Je suis autrement, et alors ?
Je ne marche pas droit sur les lignes tracées,
Je dessine des courbes là où l’on veut des carrés.
Je suis cette note étrange au milieu de la gamme,
Ce soupir dissonant qui ne demande aucune âme.
Je suis né du silence, d’un éclat de travers,
D’un geste en décalage, d’un regard à l’envers.
Quand on disait "tu dois", je répondais "peut-être",
Et j’apprenais tout seul à déplier mes lettres.
On m’a souvent montré des cages décorées,
Des modèles tout faits, des vitrines dorées.
Mais je suis autrement, une voix dans le vent,
Un murmure têtu qui s’invente vivant.
Je ris quand je pleure, je pense en spirale,
Je comprends les nuages, les détours, les rafales.
Je ne rentre jamais dans les rangs qu’on aligne,
Je ne porte pas l’armure, je ne suis pas la vigne.
Et alors ? Dis-moi, qu’est-ce que ça te fait ?
Si je préfère les ombres aux reflets parfaits ?
Si je prends des chemins que tu ne devines pas,
Si je m’habille d’étrange et de bouts de pourquoi ?
Je ne suis pas ton moule, ni ton modèle sage.
Je ne suis pas ce rôle, cette voix, ce visage
Que tu voulais coller à mes pas incertains,
Je suis fait de vertige, de lumière et de foin.
Je danse avec les peurs, je parle aux silences,
Je rêve les couleurs dans leur pleine insolence.
J’ai des mots dans la bouche qu’on n’ose jamais dire,
Des blessures secrètes que je transforme en rire.
Et parfois je trébuche, je me sens minuscule,
Comme un oiseau perdu dans un ciel sans virgule.
Mais même là, au fond, je me redresse un peu,
Car je suis autrement et c’est un feu précieux.
Je ne suis pas une erreur, un détour, une faute,
Je suis l’autre mesure, la rime un peu trop haute.

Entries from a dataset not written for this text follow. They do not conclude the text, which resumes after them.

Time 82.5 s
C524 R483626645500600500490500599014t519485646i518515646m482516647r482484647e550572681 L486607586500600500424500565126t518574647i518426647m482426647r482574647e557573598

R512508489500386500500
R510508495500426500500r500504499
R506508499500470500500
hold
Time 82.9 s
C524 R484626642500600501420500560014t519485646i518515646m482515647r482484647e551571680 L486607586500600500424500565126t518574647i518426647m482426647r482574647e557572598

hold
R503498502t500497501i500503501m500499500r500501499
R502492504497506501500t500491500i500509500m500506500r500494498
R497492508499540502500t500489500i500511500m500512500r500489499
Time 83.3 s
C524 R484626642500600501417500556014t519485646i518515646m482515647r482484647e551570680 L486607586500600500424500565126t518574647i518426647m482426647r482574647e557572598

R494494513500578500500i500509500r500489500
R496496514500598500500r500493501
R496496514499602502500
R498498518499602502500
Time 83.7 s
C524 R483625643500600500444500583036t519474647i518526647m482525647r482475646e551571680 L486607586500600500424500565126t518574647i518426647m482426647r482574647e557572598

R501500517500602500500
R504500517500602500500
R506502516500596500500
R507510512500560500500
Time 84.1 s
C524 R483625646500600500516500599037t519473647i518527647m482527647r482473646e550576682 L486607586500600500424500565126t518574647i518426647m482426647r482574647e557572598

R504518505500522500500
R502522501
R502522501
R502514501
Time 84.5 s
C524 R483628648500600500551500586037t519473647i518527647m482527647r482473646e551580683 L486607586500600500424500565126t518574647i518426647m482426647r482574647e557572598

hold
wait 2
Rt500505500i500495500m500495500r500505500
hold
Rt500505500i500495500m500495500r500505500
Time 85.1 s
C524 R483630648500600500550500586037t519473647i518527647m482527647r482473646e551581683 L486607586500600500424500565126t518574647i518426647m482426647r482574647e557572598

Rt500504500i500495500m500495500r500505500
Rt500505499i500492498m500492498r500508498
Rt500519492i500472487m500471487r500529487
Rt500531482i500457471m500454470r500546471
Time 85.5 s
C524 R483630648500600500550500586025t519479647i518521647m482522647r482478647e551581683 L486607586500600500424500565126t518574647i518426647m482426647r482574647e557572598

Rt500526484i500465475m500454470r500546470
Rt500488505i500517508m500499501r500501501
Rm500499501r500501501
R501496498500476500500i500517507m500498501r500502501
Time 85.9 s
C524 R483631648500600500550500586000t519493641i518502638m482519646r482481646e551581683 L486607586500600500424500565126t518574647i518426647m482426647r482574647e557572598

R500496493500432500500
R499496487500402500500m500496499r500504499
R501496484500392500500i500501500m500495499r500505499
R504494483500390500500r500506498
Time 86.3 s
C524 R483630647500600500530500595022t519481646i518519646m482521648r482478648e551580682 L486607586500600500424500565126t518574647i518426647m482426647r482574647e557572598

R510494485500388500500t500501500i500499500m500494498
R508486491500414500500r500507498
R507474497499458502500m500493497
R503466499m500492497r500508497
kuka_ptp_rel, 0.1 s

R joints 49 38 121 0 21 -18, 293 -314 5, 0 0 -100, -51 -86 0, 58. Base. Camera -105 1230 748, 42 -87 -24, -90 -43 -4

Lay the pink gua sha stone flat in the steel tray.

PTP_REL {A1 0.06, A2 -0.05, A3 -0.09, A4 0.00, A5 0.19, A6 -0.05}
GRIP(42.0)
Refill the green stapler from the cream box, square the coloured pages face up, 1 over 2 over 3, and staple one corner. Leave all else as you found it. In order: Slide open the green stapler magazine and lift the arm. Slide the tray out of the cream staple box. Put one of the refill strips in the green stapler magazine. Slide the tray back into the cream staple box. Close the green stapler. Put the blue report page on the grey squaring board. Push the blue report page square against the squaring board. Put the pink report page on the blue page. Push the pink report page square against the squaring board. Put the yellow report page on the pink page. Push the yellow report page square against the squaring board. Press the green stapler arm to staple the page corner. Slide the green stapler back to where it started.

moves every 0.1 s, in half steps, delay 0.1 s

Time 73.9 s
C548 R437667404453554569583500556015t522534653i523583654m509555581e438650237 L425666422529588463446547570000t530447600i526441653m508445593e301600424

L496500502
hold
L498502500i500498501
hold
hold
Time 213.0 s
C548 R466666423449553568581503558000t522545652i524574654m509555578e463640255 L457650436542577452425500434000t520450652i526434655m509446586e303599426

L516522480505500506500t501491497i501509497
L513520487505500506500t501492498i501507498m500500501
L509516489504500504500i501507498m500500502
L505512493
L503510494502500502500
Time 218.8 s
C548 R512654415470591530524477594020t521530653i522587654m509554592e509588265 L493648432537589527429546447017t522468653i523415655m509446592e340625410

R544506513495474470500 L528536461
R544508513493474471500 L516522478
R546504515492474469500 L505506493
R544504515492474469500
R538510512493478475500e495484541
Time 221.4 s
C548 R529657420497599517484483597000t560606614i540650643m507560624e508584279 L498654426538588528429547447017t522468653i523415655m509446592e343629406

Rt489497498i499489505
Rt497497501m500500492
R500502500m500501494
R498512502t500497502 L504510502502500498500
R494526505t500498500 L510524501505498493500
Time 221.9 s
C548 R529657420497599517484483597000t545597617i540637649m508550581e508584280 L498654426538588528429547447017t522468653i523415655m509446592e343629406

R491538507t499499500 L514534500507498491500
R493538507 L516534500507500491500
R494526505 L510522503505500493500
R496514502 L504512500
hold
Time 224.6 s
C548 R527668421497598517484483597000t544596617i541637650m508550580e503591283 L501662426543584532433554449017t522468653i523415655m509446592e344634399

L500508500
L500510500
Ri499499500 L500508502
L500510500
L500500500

Et si mon cœur s’embrase pour des choses étranges,
C’est qu’il entend des chants venus d’autres plages.
Je suis autrement, et alors ? Est-ce un crime
De croire aux lucioles dans un monde qui s’abîme ?
De préférer l’étrange à l’ennui bien vêtu,
De dire non parfois quand tout le monde dit "tu" ?
Regarde-moi bien, je ne demande rien
Que de vivre en entier, de marcher mon chemin.
Je suis autrement, et j’en fais un royaume,
Un souffle, une force, un poème, une paume.
Je suis autrement et j’en fais mon trésor.
Tu peux t’en moquer, me juger, peu m’importe.
Car tant que je respire, que j’existe encore,
Je suis autrement... et j’ouvre ma propre porte.